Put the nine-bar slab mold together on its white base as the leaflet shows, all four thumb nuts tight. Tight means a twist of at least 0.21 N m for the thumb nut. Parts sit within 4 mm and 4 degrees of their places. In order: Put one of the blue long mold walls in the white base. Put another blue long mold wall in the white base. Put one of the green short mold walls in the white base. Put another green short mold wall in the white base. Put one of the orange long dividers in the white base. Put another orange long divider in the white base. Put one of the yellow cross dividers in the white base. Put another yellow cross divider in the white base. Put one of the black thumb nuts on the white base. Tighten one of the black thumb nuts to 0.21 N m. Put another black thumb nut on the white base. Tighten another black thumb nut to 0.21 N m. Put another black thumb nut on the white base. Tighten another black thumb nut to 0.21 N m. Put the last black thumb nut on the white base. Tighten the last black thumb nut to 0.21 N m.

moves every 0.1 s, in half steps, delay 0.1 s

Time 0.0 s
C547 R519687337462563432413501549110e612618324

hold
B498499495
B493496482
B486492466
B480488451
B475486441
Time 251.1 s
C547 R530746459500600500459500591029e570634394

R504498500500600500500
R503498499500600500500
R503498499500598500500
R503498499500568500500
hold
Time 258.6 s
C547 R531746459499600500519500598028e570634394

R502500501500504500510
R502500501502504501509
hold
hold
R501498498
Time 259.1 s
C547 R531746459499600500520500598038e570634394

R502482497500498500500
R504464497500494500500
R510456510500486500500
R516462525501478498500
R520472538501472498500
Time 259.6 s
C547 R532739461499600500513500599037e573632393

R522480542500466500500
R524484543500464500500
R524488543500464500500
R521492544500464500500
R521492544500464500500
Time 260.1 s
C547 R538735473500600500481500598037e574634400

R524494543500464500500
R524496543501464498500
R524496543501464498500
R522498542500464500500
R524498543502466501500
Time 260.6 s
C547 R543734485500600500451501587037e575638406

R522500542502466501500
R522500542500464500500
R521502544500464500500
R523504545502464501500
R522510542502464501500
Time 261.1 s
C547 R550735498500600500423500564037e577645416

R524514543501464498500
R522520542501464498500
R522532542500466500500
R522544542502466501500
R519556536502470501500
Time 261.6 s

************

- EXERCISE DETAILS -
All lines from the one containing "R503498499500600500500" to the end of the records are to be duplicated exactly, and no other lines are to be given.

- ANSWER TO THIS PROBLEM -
R503498499500600500500
R503498499500598500500
R503498499500568500500
hold
Time 258.6 s
C547 R531746459499600500519500598028e570634394

R502500501500504500510
R502500501502504501509
hold
hold
R501498498
Time 259.1 s
C547 R531746459499600500520500598038e570634394

R502482497500498500500
R504464497500494500500
R510456510500486500500
R516462525501478498500
R520472538501472498500
Time 259.6 s
C547 R532739461499600500513500599037e573632393

R522480542500466500500
R524484543500464500500
R524488543500464500500
R521492544500464500500
R521492544500464500500
Time 260.1 s
C547 R538735473500600500481500598037e574634400

R524494543500464500500
R524496543501464498500
R524496543501464498500
R522498542500464500500
R524498543502466501500
Time 260.6 s
C547 R543734485500600500451501587037e575638406

R522500542502466501500
R522500542500464500500
R521502544500464500500
R523504545502464501500
R522510542502464501500
Time 261.1 s
C547 R550735498500600500423500564037e577645416

R524514543501464498500
R522520542501464498500
R522532542500466500500
R522544542502466501500
R519556536502470501500
Time 261.6 s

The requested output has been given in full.